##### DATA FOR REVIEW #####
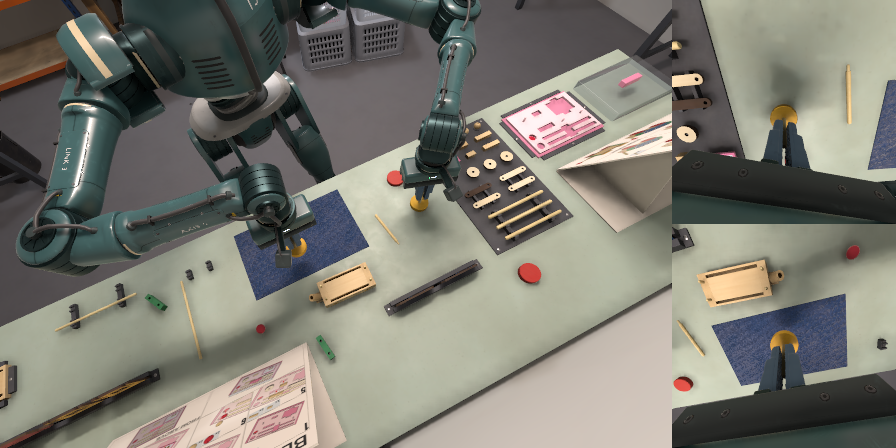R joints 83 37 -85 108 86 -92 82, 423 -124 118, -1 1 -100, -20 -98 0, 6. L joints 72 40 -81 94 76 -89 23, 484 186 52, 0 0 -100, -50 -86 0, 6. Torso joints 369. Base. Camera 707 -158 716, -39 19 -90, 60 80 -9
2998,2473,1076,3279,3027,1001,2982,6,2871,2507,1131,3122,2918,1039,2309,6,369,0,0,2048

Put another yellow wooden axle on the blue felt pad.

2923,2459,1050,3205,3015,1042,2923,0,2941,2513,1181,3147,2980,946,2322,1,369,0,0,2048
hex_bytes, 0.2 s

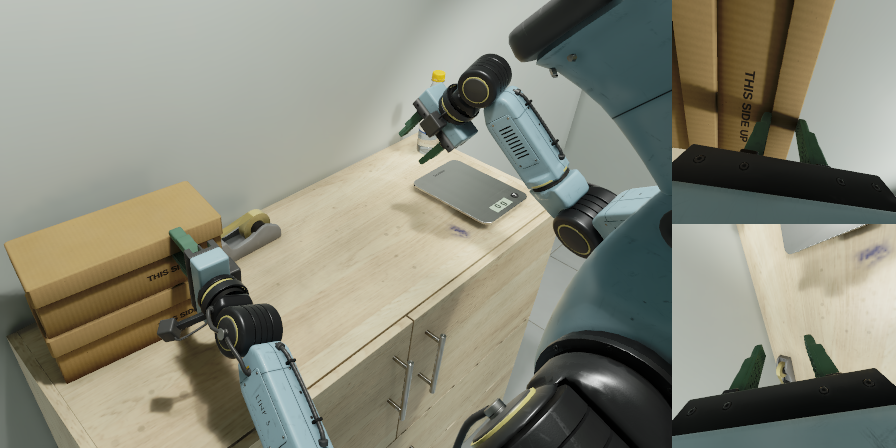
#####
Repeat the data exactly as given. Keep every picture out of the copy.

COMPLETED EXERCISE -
R joints 83 37 -85 108 86 -92 82, 423 -124 118, -1 1 -100, -20 -98 0, 6. L joints 72 40 -81 94 76 -89 23, 484 186 52, 0 0 -100, -50 -86 0, 6. Torso joints 369. Base. Camera 707 -158 716, -39 19 -90, 60 80 -9
2998,2473,1076,3279,3027,1001,2982,6,2871,2507,1131,3122,2918,1039,2309,6,369,0,0,2048

Put another yellow wooden axle on the blue felt pad.

2923,2459,1050,3205,3015,1042,2923,0,2941,2513,1181,3147,2980,946,2322,1,369,0,0,2048
hex_bytes, 0.2 s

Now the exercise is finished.